Data Fusion in Neuromarketing: Multimodal Analysis of Biosignals, Lifecycle Stages, Current Advances, Datasets, Trends, and Challenges
Pérez, Mario Quiles, Beltrán, Enrique Tomás Martínez, Bernal, Sergio López, Prat, Eduardo Horna, Del Campo, Luis Montesano, Maimó, Lorenzo Fernández, Celdrán, Alberto Huertas
The primary goal of any company is to increase its profits by improving both the quality of its products and how they are advertised. In this context, neuromarketing seeks to enhance the promotion of products and generate a greater acceptance on potential buyers. Traditionally, neuromarketing studies have relied on a single biosignal to obtain feedback from presented stimuli. However, thanks to new devices and technological advances studying this area of knowledge, recent trends indicate a shift towards the fusion of diverse biosignals. An example is the usage of electroencephalography for understanding the impact of an advertisement at the neural level and visual tracking to identify the stimuli that induce such impacts. This emerging pattern determines which biosignals to employ for achieving specific neuromarketing objectives. Furthermore, the fusion of data from multiple sources demands advanced processing methodologies.

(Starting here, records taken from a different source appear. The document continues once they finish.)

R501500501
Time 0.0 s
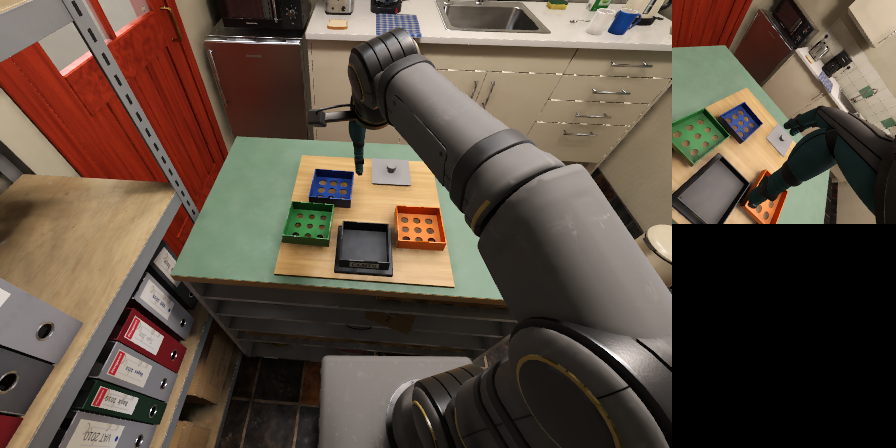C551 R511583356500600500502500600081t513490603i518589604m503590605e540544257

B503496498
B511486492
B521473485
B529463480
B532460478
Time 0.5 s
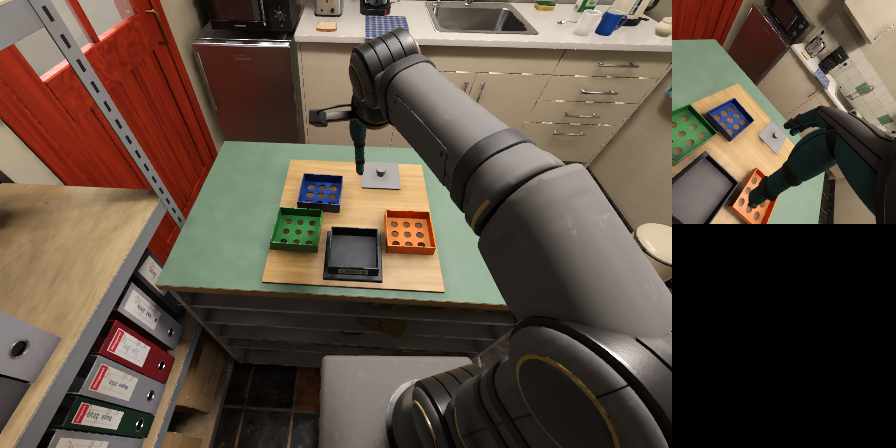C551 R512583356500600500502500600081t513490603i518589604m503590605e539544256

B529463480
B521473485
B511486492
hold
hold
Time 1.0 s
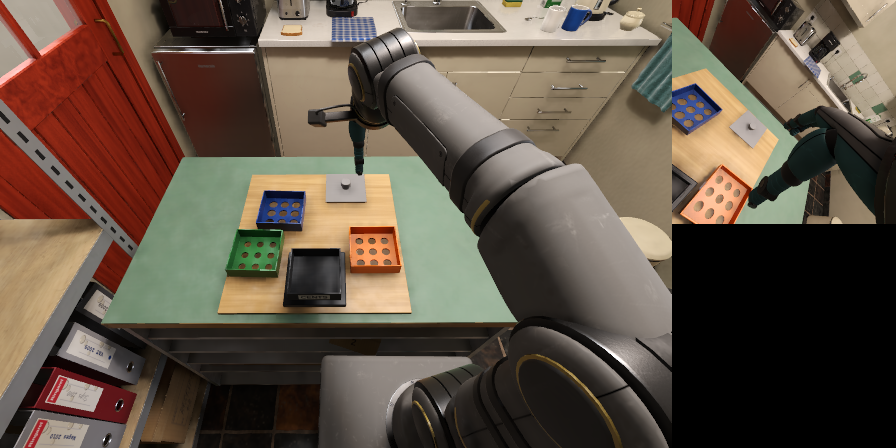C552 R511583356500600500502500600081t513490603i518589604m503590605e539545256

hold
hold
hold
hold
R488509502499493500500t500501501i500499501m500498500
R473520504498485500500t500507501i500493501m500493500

Despite these complexities, there is a lack of literature that adequately collates and organizes the various data sources and the applied processing techniques for the research objectives pursued. To address these challenges, the current paper conducts a comprehensive analysis of the objectives, biosignals, and data processing techniques employed in neuromarketing research. This study provides both the technical definition and a graphical distribution of the elements under revision. Additionally, it presents a categorization based on research objectives and provides an overview of the combinatory methodologies employed. After this, the paper examines primary public datasets designed for neuromarketing research together with others whose main purpose is not neuromarketing, but can be used for this matter. Ultimately, this work provides a historical perspective on the evolution of techniques across various phases over recent years and enumerates key lessons learned.